Varadharajan would have known by then that Nallasivam was the culprit. Even if one of the crooks he phoned had agreed to own up to the crime, Varadharajan’s plan (previously hidden from the audience) to deliver Nallasivam to Maharaja’s house would have imploded. Alternatively, if Varadharajan was only fake-calling the crooks, why did we have to spend time watching their reactions? Maharaja offers this passage as comic relief, yet such relief wasn’t necessary. In fact the film could have done itself a favour by presaging Varadharajan’s plot against Nallasivam instead of blindsiding viewers at the climax.


This review benefited from inputs from and feedback by Srividya Tadepalli.


Second, the sexual violence in the film is gratuitous. It was reminiscent of Visaranai (2015) and parts of Paatal Lok (2020). It was trauma porn. We realise Selvam, Dhana, and Nallasivam grievously injured Jothi before Nallasivam raped her multiple times. Rather than simply and directly establish that the three men perpetrated sexual violence, Maharaja split up each instance of Nallasivam raping the girl into a separate scene. We sit there and watch Nallasivam perform the act of seeking Selvam’s ‘permission’, followed by Selvam’s drawling response, and Nallasivam making excuses for what he’s about to do.

It’s possible Maharaja’s writers presumed they had to lay the groundwork to justify Varadharajan’s and Maharaja’s actions later.
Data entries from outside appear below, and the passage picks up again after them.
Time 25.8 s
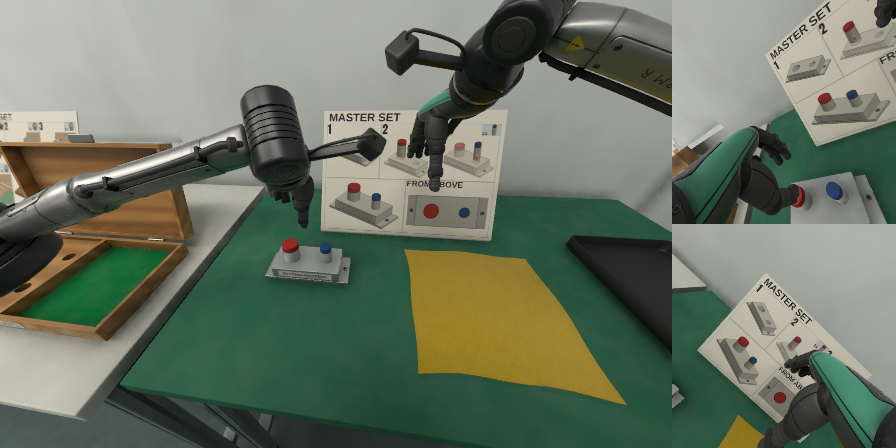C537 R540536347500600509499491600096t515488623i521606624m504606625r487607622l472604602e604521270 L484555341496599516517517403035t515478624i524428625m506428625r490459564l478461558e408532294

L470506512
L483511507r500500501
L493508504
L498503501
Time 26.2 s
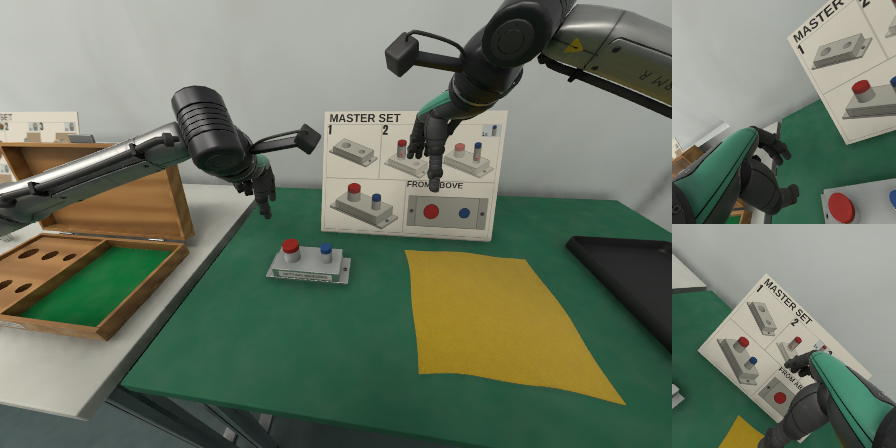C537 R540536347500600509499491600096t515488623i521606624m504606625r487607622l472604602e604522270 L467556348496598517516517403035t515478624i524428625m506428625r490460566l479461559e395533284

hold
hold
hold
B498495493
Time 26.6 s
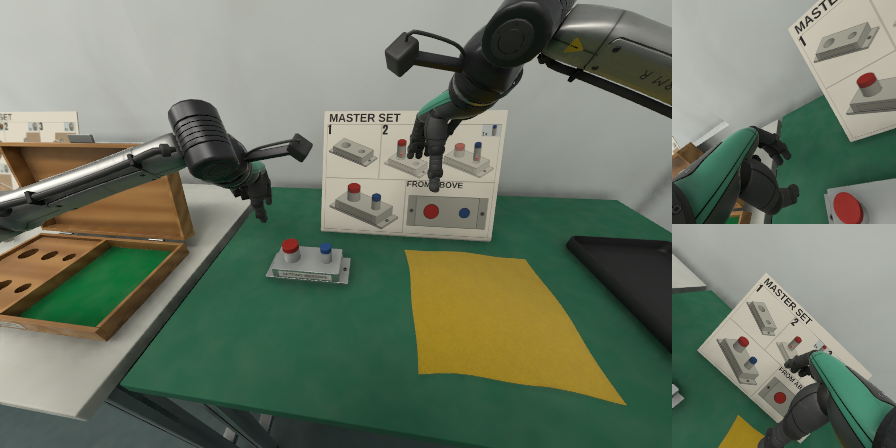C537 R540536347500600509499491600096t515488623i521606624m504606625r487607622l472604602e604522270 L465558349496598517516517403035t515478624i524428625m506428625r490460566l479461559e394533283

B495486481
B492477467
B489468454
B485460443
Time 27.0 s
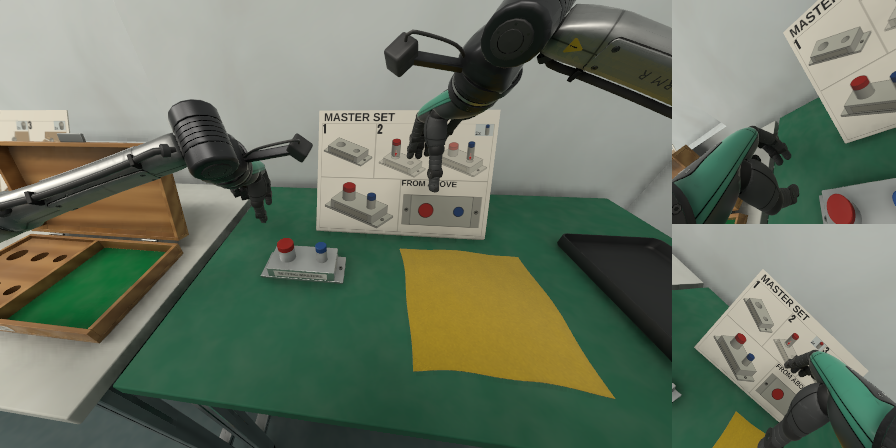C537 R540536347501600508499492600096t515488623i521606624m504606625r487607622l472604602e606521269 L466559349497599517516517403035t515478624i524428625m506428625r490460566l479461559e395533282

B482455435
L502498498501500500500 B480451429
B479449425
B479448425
And yet they fail when they refuse to admit a rape once is heinous enough and then fail again when they conclude people who commit heinous crimes deserve vigilante justice.
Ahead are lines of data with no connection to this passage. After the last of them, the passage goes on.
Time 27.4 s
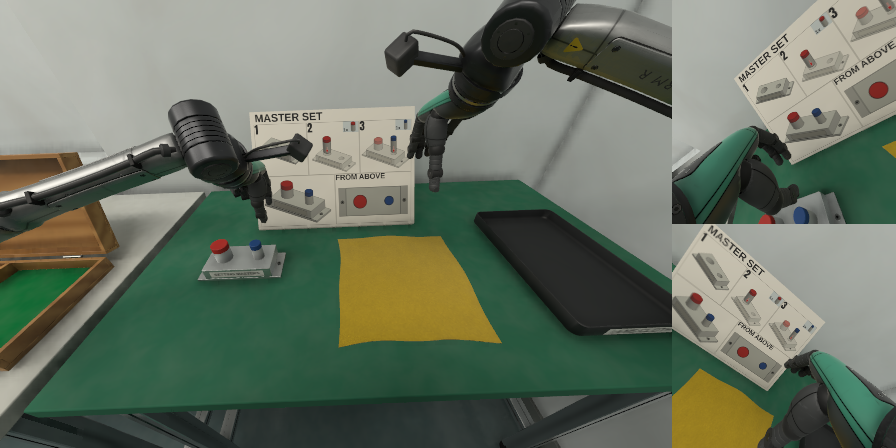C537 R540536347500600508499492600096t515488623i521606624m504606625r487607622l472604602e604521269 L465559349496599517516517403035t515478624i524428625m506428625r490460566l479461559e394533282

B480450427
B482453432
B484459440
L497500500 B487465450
Such justice is an expression of anger, an attempt to deter future crimes with violence. But we should know by now it fails utterly when directed against sexual violence, which erupts most often in intimate settings: when the perpetrator and the survivor are familiar with each other, more broadly when the men think they can get away with it. And most of all vigilante justice fails because it punishes once the (or a rumoured) perpetrator is caught, yet most perpetrators aren’t, which led to the dismal upwelling of voices during #MeToo. The sexual crimes we hear about constitute a small minority of all such crimes out there, which is why the best way to mitigate them has been to improve social justice.

Yet films like Maharaja persist with a vengeful narrative that concludes once the violence is delivered. I fear the only outcome might be more faith in “encounter” killings. Visaranai claimed to be fact-based but the brutality in the film served no greater purpose than to illustrate such things happen. If the film was responding to a fourth estate that had failed to highlight the underlying police impunity and the powerlessness of those at society’s margins to defend themselves, it succeeded — yet it also failed when it didn’t bother to attempt any sort of triumph, of spirit if not of will. That’s why Paatal Lok and in fact Jai Bhim (2021) were better. But Maharaja is cut from Visaranai’s cloth, and worse for being a work of imagination.

In fact, Maharaja has a ‘second’ climax during which we discover Jothi is really Ammu, Selvam’s biological daughter, and whom Maharaja has been raising since his daughter, his wife, and Selvam’s wife were killed in the same accident. There are some clues at the film’s beginning as to these (intra-narrative) facts but they're ambiguous at best and in fact just disingenuous — another lie like the other plot twist.

But further yet: why? So we can watch Selvam have his lightbulb moment when he realises Jothi was Ammu and feel bad about what he did? (This was also the climax of 2023's Iratta.) Or that men should desist from such crimes because they could be harming their own daughters? Or that viewers might be duped into thinking any kind of justice has been done when Jothi shames Selvam with boilerplate lines? Consider it a third failure.